From The Dallas Morning News
Dive in at Lee Harvey’s

Several bars that cater to blue Americans (cineastes, Unitarians, Central Market shoppers) in this red state are suckers for authenticity. They strive to create the impression of a dive without the literal presence of customers named Clovis who mutter and gum their beer nuts – and who do so without irony.
Lee Harvey’s has those places beat. Under other names, the weathered one-story south of downtown, at Gould and Beaumont, has been an unprepossessing dispenser of spirits for half a century. It’s located in an area in which the zoning would be charitably described as “mixed.” The contractor’s depot next door lends a particular concertina-wire charm.

Step carefully across the gravel parking lot, up to the screened entrance, and enter a ramshackle, low-ceilinged home away from home for the disaffected: frayed barstools, battered banquettes, a pool table set practically flush with the lavatory door, several generations of illuminated beer signs cluttering the walls.

This is the kind of roadhouse cred that attracts iPod buckaroos from the nearby South Side on Lamar lofts. Lee Harvey’s accommodates them. There’s Pabst in the can, of course, but also Patron. The jukebox bellows a head-bobbing, if puzzling, mix of classic rock, hair metal and ’80s synth-pop. Conceptually speaking, that’s a far cry from Ernest Tubb.
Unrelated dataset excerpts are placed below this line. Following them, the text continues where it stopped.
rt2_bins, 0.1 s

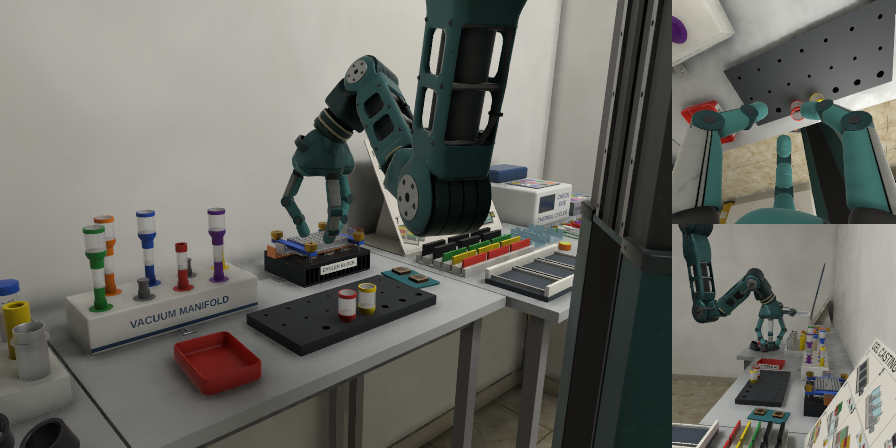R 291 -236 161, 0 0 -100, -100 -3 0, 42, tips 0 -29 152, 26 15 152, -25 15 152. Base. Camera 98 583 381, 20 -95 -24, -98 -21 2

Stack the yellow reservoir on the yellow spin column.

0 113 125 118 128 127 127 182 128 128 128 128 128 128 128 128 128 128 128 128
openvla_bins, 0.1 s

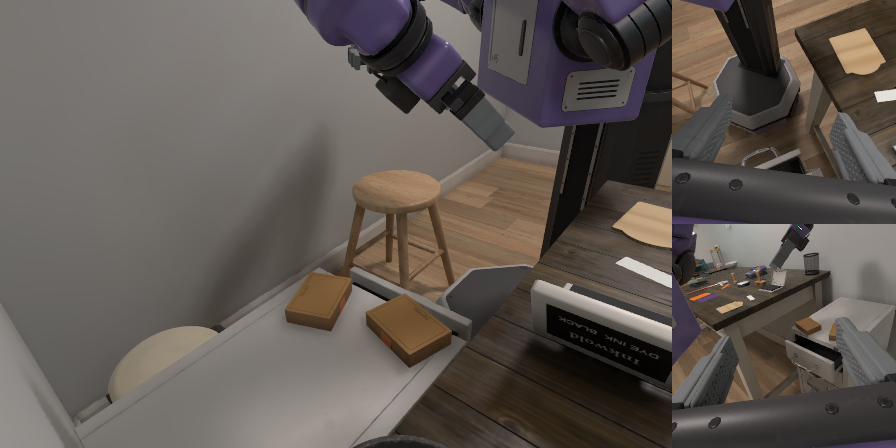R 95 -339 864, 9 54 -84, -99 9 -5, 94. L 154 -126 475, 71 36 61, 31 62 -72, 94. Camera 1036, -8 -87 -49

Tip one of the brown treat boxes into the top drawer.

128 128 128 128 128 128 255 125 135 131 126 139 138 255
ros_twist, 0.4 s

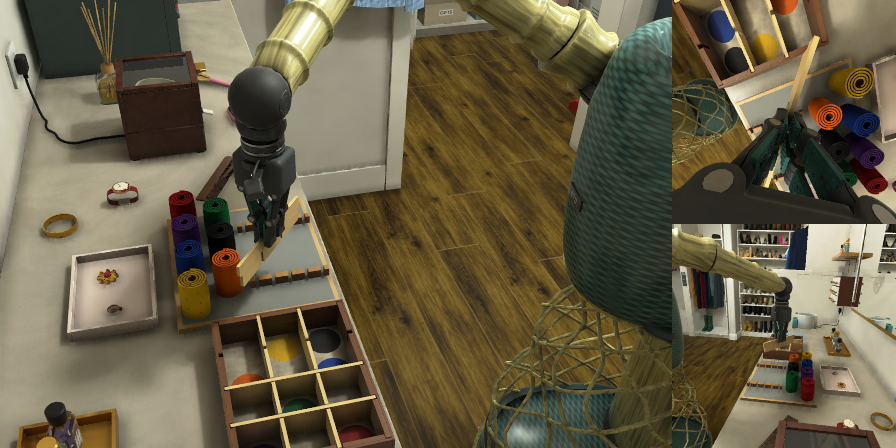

The bar is open daily starting at 4 p.m. No cover. No door control; in fact, the screen door is liable to drop off its hinges.

In 10 words or less: Urban pioneers imbibe amid glowing beer signs.

How happening: Blank to bustling late on Fridays.

Who’s there: South Siders and foreign film fans.

Prime real estate: The beat-up banquette nearest the pool table.